IDEO

Creative Intelligence

Bruce Nussbaum's lecture on Design at The Edge is one of my favorite.I'm not enrolled in it, but still feel obligated to sit in every Monday. Last week, Bruce mentioned to me that he is writing a book on what he calls CQ, or Creative Intelligence.

At Columbia Business School's China Business Conference, I introduced myself as someone in Service Design. A professor from Columbia respond with "Oh look at my tie."

I may have felt somewhat like IDEO's David Kelly when at a restaurant he introduced himself as a designer and his hostess asked "So what do you think of my curtains?" (1)

The Columbia professor did zone in on what I mean by design when he said "I'm sure there were many processes involved in creating the tie from Chinese silk, French pattern to be made in America."

This shows the gap between D-School to B-School that I traverse and that Bruce is helping bridge.
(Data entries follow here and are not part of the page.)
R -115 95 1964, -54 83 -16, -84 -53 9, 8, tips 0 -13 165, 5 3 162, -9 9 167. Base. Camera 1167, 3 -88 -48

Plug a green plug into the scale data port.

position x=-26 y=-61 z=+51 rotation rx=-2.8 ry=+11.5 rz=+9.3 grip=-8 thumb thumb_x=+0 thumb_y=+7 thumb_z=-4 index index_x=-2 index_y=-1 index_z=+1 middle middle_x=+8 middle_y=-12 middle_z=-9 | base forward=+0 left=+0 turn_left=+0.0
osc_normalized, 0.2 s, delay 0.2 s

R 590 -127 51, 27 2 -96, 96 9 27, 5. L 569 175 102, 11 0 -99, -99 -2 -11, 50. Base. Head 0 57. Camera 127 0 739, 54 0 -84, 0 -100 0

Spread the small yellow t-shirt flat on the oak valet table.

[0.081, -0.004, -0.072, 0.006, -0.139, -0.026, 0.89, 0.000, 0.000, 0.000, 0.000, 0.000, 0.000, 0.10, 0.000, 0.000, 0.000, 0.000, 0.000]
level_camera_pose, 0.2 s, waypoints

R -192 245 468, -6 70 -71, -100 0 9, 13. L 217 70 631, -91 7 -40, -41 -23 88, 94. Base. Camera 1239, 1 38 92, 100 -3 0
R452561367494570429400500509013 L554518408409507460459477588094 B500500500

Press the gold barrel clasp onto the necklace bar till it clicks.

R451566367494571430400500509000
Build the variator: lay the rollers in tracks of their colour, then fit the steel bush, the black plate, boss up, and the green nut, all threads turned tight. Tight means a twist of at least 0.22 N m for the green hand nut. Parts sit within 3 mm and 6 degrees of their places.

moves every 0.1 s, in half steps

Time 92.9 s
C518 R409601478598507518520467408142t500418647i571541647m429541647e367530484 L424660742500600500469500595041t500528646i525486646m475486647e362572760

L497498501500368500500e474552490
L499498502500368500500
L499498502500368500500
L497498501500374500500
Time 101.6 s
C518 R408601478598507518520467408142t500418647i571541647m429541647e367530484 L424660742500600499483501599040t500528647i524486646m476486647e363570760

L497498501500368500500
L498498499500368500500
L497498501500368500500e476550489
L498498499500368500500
Bruce notes that the framework of Design Thinking, that "collection of behaviors is the heart and sole of creativity. It includes being attuned to the people and culture you are immersed in and having the experience, wisdom, and knowledge to frame the real problem and--most important of all perhaps--the ability to create and enact solutions" (2) But he poses the question in his new blog post on Fast Co Design about what creativity is and how can we measure it.
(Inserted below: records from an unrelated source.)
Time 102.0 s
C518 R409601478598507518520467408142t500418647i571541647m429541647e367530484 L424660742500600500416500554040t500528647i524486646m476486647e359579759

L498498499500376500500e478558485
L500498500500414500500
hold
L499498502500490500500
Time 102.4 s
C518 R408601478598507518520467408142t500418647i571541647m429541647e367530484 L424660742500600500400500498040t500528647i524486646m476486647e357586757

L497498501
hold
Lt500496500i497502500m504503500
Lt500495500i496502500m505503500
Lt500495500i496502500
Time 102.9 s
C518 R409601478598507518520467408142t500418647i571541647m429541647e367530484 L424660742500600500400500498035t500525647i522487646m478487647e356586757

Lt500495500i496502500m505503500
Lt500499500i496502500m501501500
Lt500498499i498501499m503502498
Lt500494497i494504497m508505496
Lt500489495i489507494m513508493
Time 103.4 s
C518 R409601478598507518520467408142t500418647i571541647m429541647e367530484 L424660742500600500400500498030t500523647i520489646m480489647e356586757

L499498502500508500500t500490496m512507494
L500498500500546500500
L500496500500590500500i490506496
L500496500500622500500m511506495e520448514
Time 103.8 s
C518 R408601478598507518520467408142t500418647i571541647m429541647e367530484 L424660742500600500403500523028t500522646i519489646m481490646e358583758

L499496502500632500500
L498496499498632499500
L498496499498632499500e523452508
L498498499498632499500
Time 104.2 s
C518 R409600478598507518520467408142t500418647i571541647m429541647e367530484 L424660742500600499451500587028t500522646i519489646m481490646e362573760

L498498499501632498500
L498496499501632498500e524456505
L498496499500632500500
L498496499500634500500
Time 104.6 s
If CEO's have used Design Thinking as a process trick, how can we help develop the ability to convey creativity without making it a process trick? Why would we put creativity on a linear scale alongside IQ and SAT scores?
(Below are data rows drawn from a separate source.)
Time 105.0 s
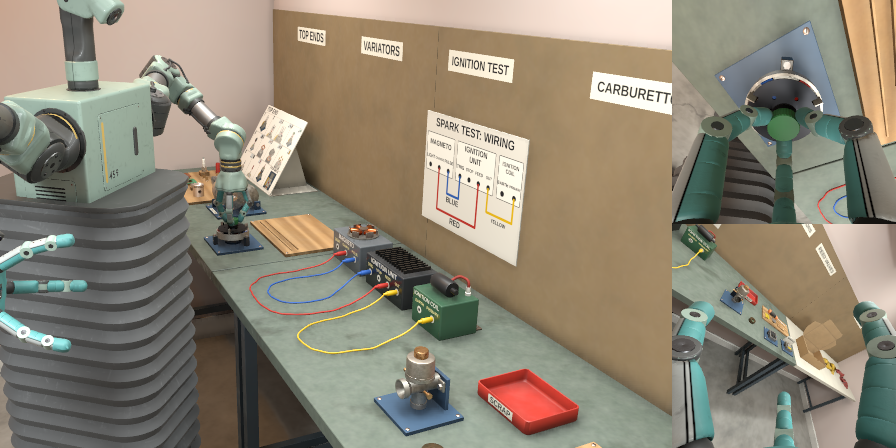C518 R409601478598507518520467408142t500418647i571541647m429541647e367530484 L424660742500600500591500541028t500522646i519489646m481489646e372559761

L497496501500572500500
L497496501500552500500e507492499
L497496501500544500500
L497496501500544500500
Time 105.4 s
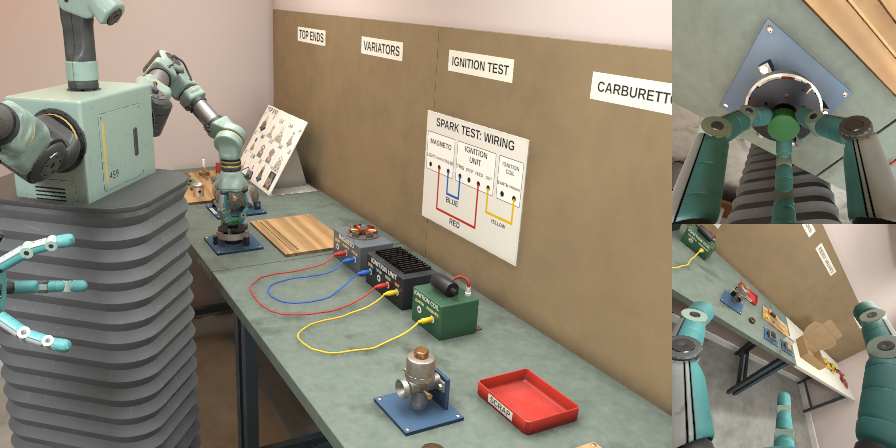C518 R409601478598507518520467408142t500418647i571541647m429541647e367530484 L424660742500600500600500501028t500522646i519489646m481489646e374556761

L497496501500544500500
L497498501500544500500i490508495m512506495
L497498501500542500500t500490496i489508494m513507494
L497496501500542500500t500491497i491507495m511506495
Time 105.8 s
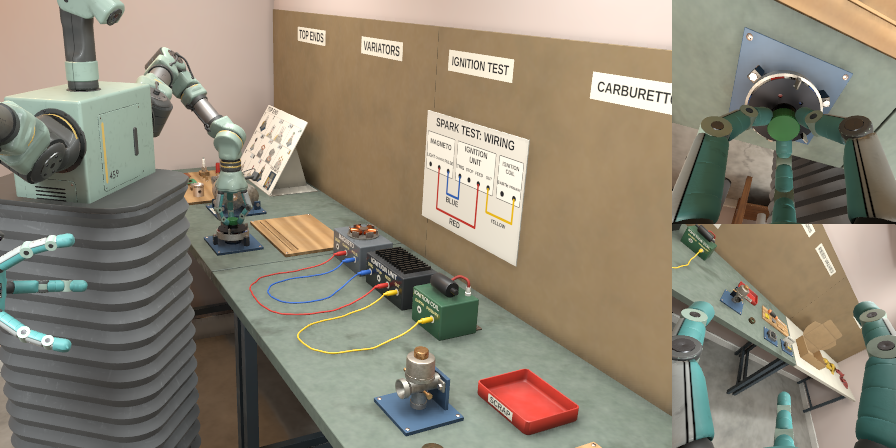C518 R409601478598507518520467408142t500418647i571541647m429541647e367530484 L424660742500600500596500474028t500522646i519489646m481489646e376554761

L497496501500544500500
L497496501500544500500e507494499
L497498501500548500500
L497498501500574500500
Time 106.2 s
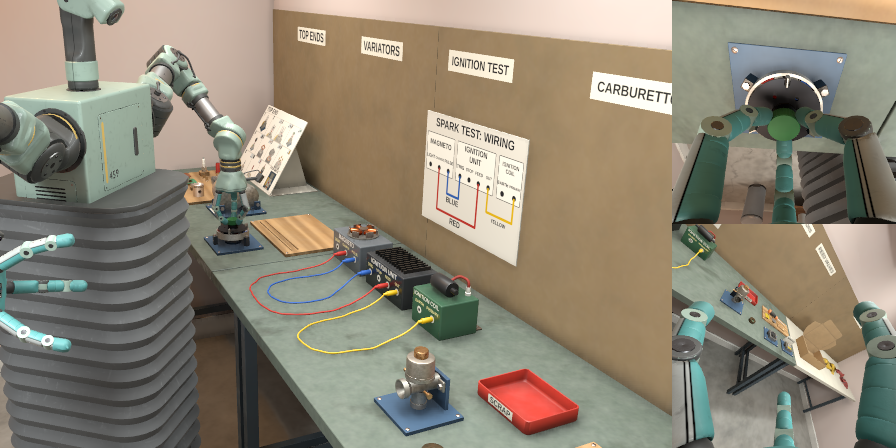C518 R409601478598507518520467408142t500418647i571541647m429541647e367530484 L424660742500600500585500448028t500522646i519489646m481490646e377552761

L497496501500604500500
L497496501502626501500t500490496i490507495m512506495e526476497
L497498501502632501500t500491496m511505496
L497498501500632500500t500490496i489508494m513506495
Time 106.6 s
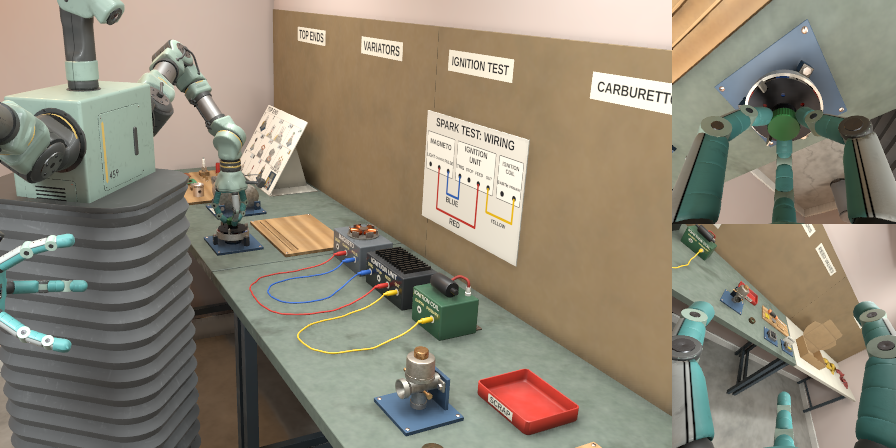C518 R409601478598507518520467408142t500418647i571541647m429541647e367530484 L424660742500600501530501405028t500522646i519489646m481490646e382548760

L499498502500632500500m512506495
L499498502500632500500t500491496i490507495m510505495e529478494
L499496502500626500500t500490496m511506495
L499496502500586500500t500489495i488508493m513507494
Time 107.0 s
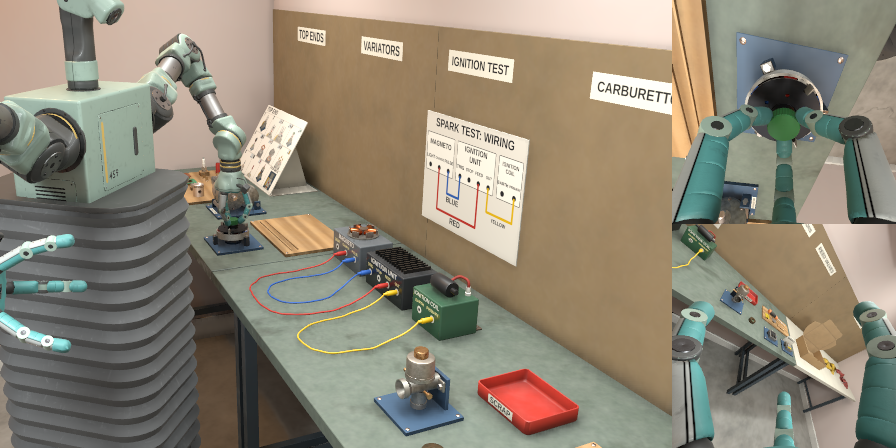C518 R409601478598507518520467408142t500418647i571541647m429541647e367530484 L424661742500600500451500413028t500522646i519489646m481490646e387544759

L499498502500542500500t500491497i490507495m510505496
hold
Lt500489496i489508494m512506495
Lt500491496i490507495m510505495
I agree that Design Thinking has opened the doors for creativity to wider application, but since it was "packaged as a process" it has begun to "actually do harm."(2) If we take creativity and boil it down to not just a package, but something on a linear scale, how do we keep it's veracity?

IQ stands for Intellingece Quotient and therefore CQ, Creative Quotient. As quotients are the result of division, why abstract Creativity into dividable dimension? It would be a very efficient way to rate and process individuals. But since "creativity emerges from group activity," how do we effectively measure the capability of an individual's ability to interact in a group and frame problems?

CQ will need to contain multiple dimensions.

How do we frame the and show an individual's "experience, wisdom," and ability to frame?

One thing for sure is that the model of a psychologist asking pre-defined questions and timing a subject's arrangement of colored blocks won't serve as the way for measuring creativity.

Howard Gardner said that when in China, students tell him "Now we have 8 things to be good at," referring to his theory of Multiple Intelligence. (3)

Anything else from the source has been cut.